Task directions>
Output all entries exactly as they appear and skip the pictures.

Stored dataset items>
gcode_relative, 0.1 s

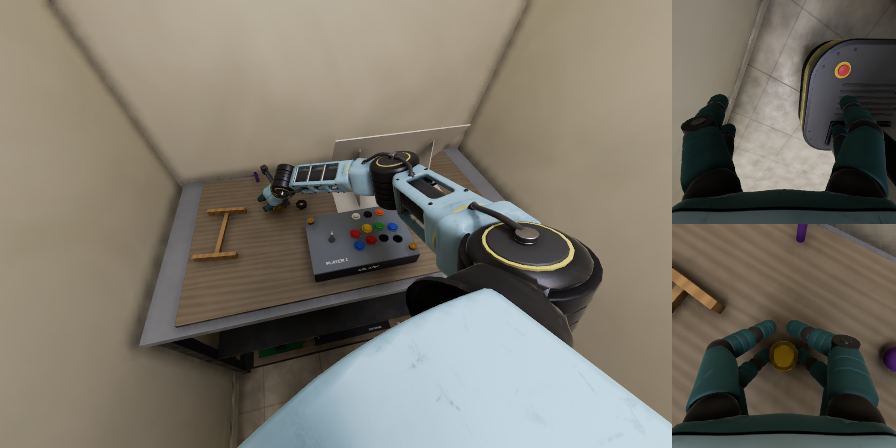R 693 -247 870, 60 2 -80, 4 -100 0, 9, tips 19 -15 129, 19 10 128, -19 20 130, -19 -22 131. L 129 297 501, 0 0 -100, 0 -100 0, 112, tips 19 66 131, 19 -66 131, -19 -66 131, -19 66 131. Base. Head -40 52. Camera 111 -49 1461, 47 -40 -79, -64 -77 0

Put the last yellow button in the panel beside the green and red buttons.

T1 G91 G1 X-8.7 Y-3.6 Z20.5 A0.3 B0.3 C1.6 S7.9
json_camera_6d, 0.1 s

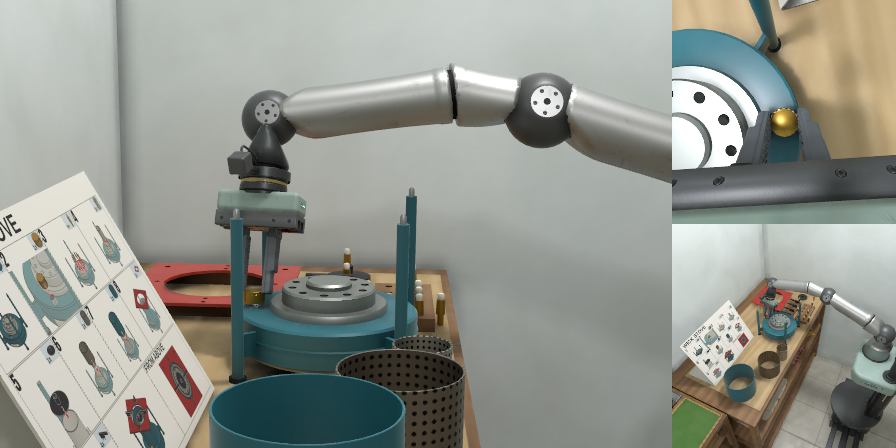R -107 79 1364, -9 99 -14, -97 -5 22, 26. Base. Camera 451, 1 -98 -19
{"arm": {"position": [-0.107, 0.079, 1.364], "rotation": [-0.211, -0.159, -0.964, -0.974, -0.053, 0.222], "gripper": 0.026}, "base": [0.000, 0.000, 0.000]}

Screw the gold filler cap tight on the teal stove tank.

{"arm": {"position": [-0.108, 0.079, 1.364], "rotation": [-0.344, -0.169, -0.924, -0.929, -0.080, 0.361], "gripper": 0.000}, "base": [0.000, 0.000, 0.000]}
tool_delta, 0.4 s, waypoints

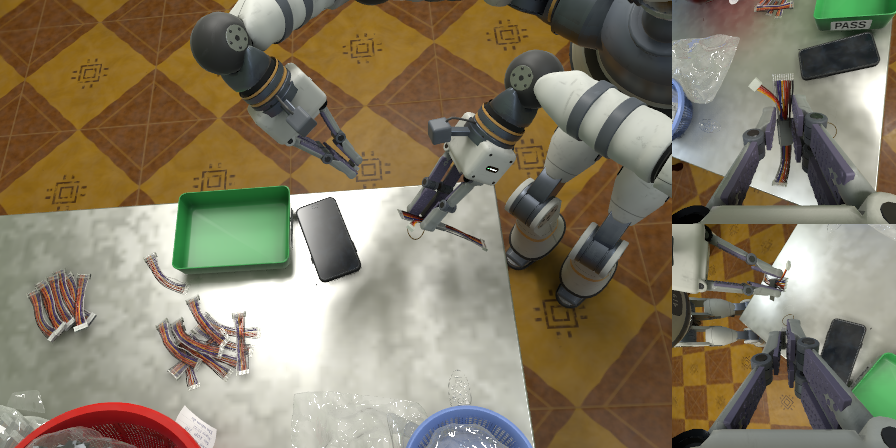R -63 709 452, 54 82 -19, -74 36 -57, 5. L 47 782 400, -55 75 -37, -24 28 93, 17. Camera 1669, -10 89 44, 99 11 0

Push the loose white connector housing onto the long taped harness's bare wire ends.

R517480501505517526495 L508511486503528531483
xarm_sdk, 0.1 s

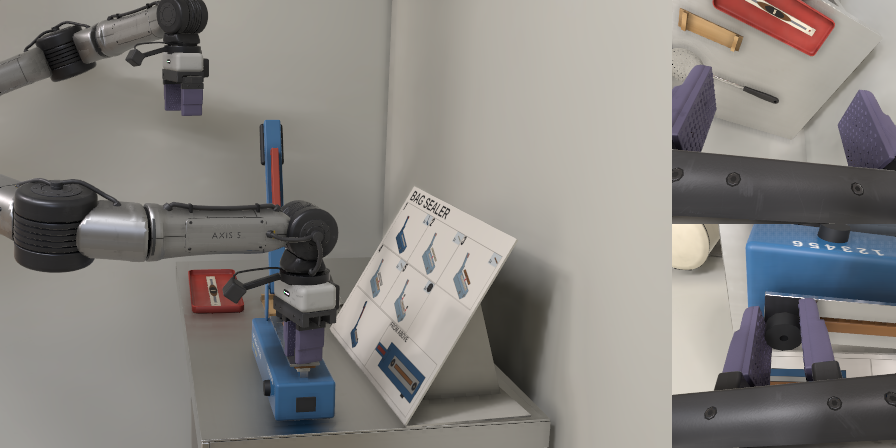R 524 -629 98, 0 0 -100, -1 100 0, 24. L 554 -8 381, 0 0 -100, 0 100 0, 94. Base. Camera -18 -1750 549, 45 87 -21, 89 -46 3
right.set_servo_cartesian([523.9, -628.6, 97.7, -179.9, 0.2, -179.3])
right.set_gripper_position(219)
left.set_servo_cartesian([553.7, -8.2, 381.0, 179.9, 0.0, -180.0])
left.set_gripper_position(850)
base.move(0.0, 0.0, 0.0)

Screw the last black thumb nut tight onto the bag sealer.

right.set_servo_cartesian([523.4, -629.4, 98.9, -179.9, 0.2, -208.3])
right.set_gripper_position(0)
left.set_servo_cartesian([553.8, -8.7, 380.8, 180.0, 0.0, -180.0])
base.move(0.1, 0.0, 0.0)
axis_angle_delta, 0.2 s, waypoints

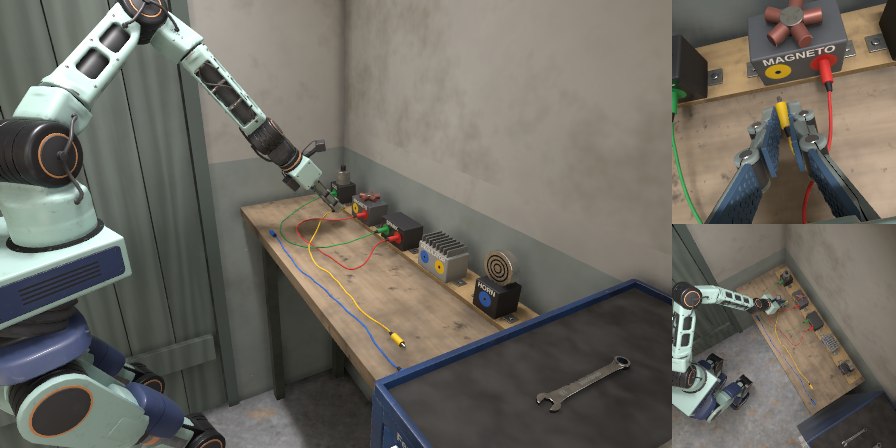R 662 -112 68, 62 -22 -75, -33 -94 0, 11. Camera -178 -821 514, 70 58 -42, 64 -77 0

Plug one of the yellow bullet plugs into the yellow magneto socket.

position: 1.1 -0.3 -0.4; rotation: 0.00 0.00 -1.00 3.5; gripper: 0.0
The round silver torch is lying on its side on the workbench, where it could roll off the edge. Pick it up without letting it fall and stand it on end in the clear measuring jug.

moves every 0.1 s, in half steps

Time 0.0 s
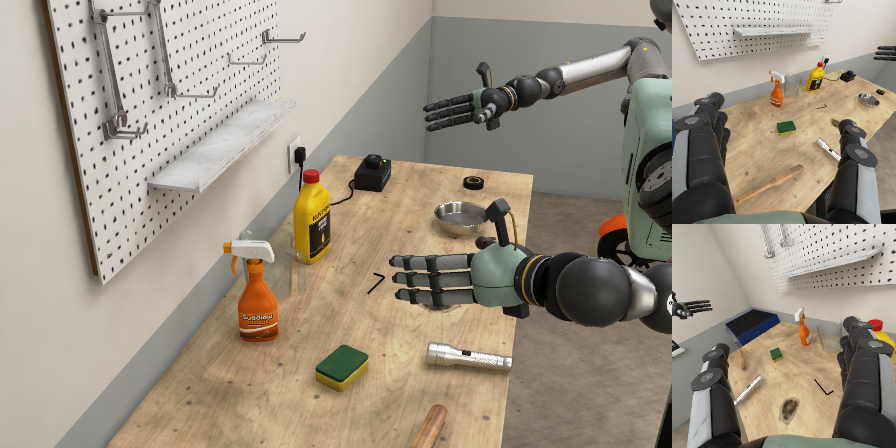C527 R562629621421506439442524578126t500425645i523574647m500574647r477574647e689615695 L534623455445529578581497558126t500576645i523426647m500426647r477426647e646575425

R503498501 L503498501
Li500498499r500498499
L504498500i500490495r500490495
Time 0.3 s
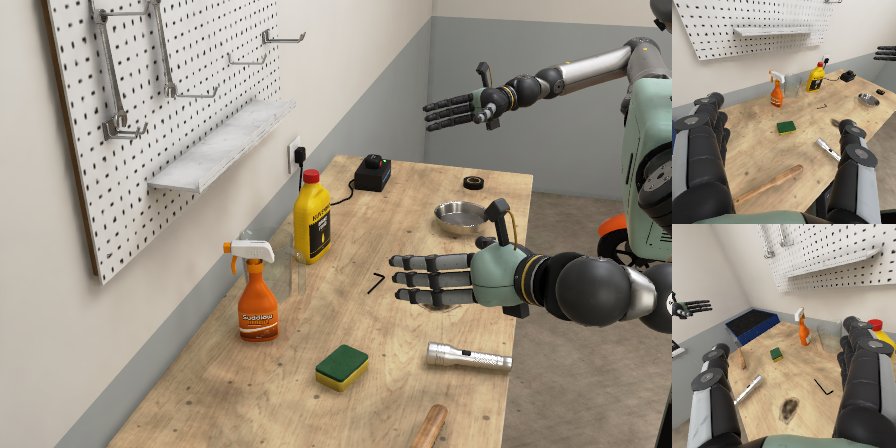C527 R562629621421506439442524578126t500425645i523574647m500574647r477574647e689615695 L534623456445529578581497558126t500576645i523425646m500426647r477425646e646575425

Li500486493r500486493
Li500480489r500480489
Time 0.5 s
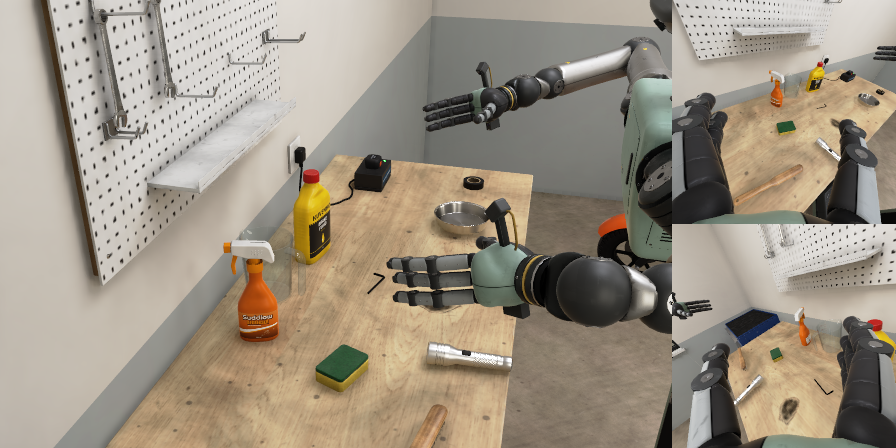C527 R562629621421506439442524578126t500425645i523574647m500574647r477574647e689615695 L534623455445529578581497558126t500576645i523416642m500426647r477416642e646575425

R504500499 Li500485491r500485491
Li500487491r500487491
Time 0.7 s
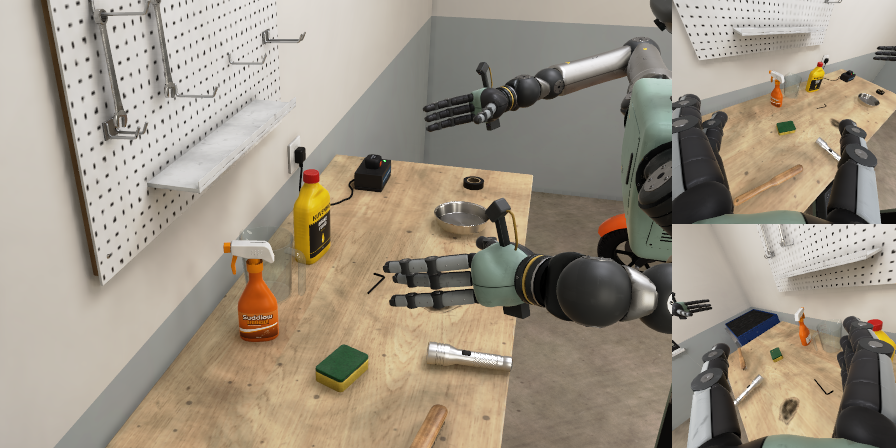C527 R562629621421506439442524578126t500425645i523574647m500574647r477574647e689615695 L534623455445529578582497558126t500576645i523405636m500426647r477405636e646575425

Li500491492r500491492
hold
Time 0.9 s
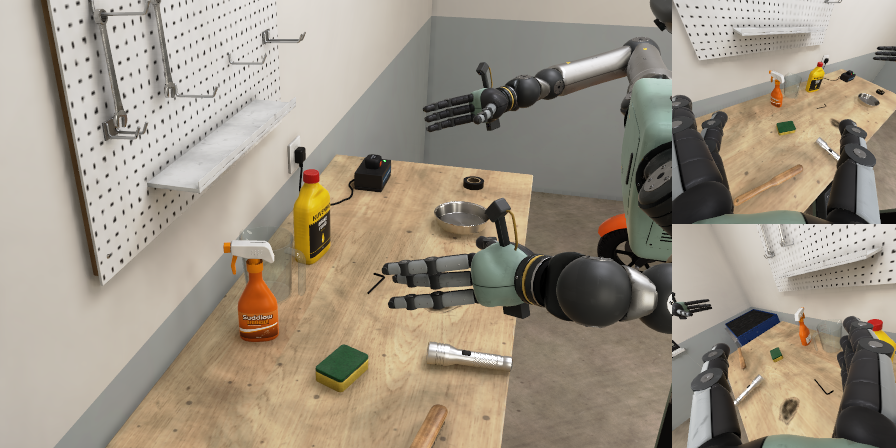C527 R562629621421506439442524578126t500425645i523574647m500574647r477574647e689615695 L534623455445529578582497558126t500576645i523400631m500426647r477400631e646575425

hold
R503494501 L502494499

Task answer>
gcode_relative, 0.1 s

R 693 -247 870, 60 2 -80, 4 -100 0, 9, tips 19 -15 129, 19 10 128, -19 20 130, -19 -22 131. L 129 297 501, 0 0 -100, 0 -100 0, 112, tips 19 66 131, 19 -66 131, -19 -66 131, -19 66 131. Base. Head -40 52. Camera 111 -49 1461, 47 -40 -79, -64 -77 0

Put the last yellow button in the panel beside the green and red buttons.

T1 G91 G1 X-8.7 Y-3.6 Z20.5 A0.3 B0.3 C1.6 S7.9
json_camera_6d, 0.1 s

R -107 79 1364, -9 99 -14, -97 -5 22, 26. Base. Camera 451, 1 -98 -19
{"arm": {"position": [-0.107, 0.079, 1.364], "rotation": [-0.211, -0.159, -0.964, -0.974, -0.053, 0.222], "gripper": 0.026}, "base": [0.000, 0.000, 0.000]}

Screw the gold filler cap tight on the teal stove tank.

{"arm": {"position": [-0.108, 0.079, 1.364], "rotation": [-0.344, -0.169, -0.924, -0.929, -0.080, 0.361], "gripper": 0.000}, "base": [0.000, 0.000, 0.000]}
tool_delta, 0.4 s, waypoints

R -63 709 452, 54 82 -19, -74 36 -57, 5. L 47 782 400, -55 75 -37, -24 28 93, 17. Camera 1669, -10 89 44, 99 11 0

Push the loose white connector housing onto the long taped harness's bare wire ends.

R517480501505517526495 L508511486503528531483
xarm_sdk, 0.1 s

R 524 -629 98, 0 0 -100, -1 100 0, 24. L 554 -8 381, 0 0 -100, 0 100 0, 94. Base. Camera -18 -1750 549, 45 87 -21, 89 -46 3
right.set_servo_cartesian([523.9, -628.6, 97.7, -179.9, 0.2, -179.3])
right.set_gripper_position(219)
left.set_servo_cartesian([553.7, -8.2, 381.0, 179.9, 0.0, -180.0])
left.set_gripper_position(850)
base.move(0.0, 0.0, 0.0)

Screw the last black thumb nut tight onto the bag sealer.

right.set_servo_cartesian([523.4, -629.4, 98.9, -179.9, 0.2, -208.3])
right.set_gripper_position(0)
left.set_servo_cartesian([553.8, -8.7, 380.8, 180.0, 0.0, -180.0])
base.move(0.1, 0.0, 0.0)
axis_angle_delta, 0.2 s, waypoints

R 662 -112 68, 62 -22 -75, -33 -94 0, 11. Camera -178 -821 514, 70 58 -42, 64 -77 0

Plug one of the yellow bullet plugs into the yellow magneto socket.

position: 1.1 -0.3 -0.4; rotation: 0.00 0.00 -1.00 3.5; gripper: 0.0
The round silver torch is lying on its side on the workbench, where it could roll off the edge. Pick it up without letting it fall and stand it on end in the clear measuring jug.

moves every 0.1 s, in half steps

Time 0.0 s
C527 R562629621421506439442524578126t500425645i523574647m500574647r477574647e689615695 L534623455445529578581497558126t500576645i523426647m500426647r477426647e646575425

R503498501 L503498501
Li500498499r500498499
L504498500i500490495r500490495
Time 0.3 s
C527 R562629621421506439442524578126t500425645i523574647m500574647r477574647e689615695 L534623456445529578581497558126t500576645i523425646m500426647r477425646e646575425

Li500486493r500486493
Li500480489r500480489
Time 0.5 s
C527 R562629621421506439442524578126t500425645i523574647m500574647r477574647e689615695 L534623455445529578581497558126t500576645i523416642m500426647r477416642e646575425

R504500499 Li500485491r500485491
Li500487491r500487491
Time 0.7 s
C527 R562629621421506439442524578126t500425645i523574647m500574647r477574647e689615695 L534623455445529578582497558126t500576645i523405636m500426647r477405636e646575425

Li500491492r500491492
hold
Time 0.9 s
C527 R562629621421506439442524578126t500425645i523574647m500574647r477574647e689615695 L534623455445529578582497558126t500576645i523400631m500426647r477400631e646575425

hold
R503494501 L502494499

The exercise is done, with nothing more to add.